Single-cell RNA sequencing of B cells from healthy donors and SLE patients

Systemic Lupus Erythematosus (SLE) is an autoimmune disease characterized by pathogenic auto-antibodies that cause end organ damage. B cells are thought to play a central role in the immunopathogenesis of SLE and display several abnormalities in patients, including a strong type I interferon signature as well as lower expression of surface markers including TLR9 and Fc?RIIB. To characterize differences in the proportion of distinct B cell subsets as well as intrinsic transcriptomic differences between B cells from healthy donors and SLE patients, we performed single-cell RNA sequencing on B cells isolated from PBMCs of donors. Several notable features were observed, including a strong interferon response signature among SLE B cells, and the expansion of CD11c+T-bet+ B cell subsets in these patients. Additionally, several surface molecules including MHC Class II proteins and surface proteins such as CD74 and CD52 were found to be differentially expressed in B cells isolated from SLE patients. The differences in B cell subset proportion as well as expression of various genes might play a role in B cell mediated pathogenesis of SLE. Overall design: Whole transcriptome data for HC (n = 2) and SLE (n = 3).
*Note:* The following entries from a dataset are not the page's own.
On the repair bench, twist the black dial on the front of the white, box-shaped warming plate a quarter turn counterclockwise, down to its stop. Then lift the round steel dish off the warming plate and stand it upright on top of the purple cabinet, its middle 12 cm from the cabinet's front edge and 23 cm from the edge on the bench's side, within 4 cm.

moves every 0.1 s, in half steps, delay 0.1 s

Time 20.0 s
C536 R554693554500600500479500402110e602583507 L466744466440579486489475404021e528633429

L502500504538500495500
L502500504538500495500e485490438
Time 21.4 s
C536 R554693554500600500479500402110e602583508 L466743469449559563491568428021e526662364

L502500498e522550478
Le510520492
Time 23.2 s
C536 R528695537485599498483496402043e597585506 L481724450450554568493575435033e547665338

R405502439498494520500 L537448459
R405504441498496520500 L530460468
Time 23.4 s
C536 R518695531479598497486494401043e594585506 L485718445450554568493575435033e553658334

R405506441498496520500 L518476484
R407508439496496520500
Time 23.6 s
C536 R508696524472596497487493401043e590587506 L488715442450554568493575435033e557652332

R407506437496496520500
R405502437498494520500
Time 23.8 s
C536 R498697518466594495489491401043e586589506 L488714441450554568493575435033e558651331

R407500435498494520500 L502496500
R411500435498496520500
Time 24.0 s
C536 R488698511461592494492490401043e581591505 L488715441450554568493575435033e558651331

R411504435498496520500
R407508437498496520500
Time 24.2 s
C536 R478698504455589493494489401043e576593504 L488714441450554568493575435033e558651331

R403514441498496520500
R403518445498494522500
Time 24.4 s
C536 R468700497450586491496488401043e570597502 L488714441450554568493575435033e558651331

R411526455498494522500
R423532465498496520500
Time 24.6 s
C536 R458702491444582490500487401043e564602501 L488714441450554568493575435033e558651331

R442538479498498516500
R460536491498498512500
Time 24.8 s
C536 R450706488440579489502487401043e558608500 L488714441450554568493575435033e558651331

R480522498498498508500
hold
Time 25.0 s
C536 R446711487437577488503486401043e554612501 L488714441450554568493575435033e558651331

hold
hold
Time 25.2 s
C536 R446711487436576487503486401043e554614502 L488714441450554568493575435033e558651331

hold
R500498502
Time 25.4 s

系统性红斑狼疮（Systemic Lupus Erythematosus, SLE）是一类以致病性自身抗体介导终末器官损伤为特征的自身免疫性疾病。现有研究表明，B细胞在SLE的免疫发病机制中居于核心地位，患者体内的B细胞存在多项异常，包括显著的I型干扰素（type I interferon）应答特征，以及TLR9、FcγRIIB（FcγRIIB）等表面标志物的表达水平降低。为明确健康供者与SLE患者B细胞的亚群比例差异，以及不同来源B细胞的内在转录组特征差异，本研究对从供者外周血单个核细胞（Peripheral Blood Mononuclear Cells, PBMC）中分离得到的B细胞进行了单细胞RNA测序（single-cell RNA sequencing）。研究观察到多项标志性变化：SLE患者的B细胞中存在强烈的干扰素应答特征，且CD11c+T-bet+ B细胞亚群在该类患者体内发生扩增；此外，在SLE患者来源的B细胞中，包括MHC II类蛋白（MHC Class II proteins）以及CD74、CD52等在内的多种表面分子均呈现差异表达。B细胞亚群比例的改变与各类基因的表达差异，可能参与B细胞介导的SLE发病过程。总体实验设计：健康对照组（HC, n=2）与SLE组（n=3）的全转录组数据。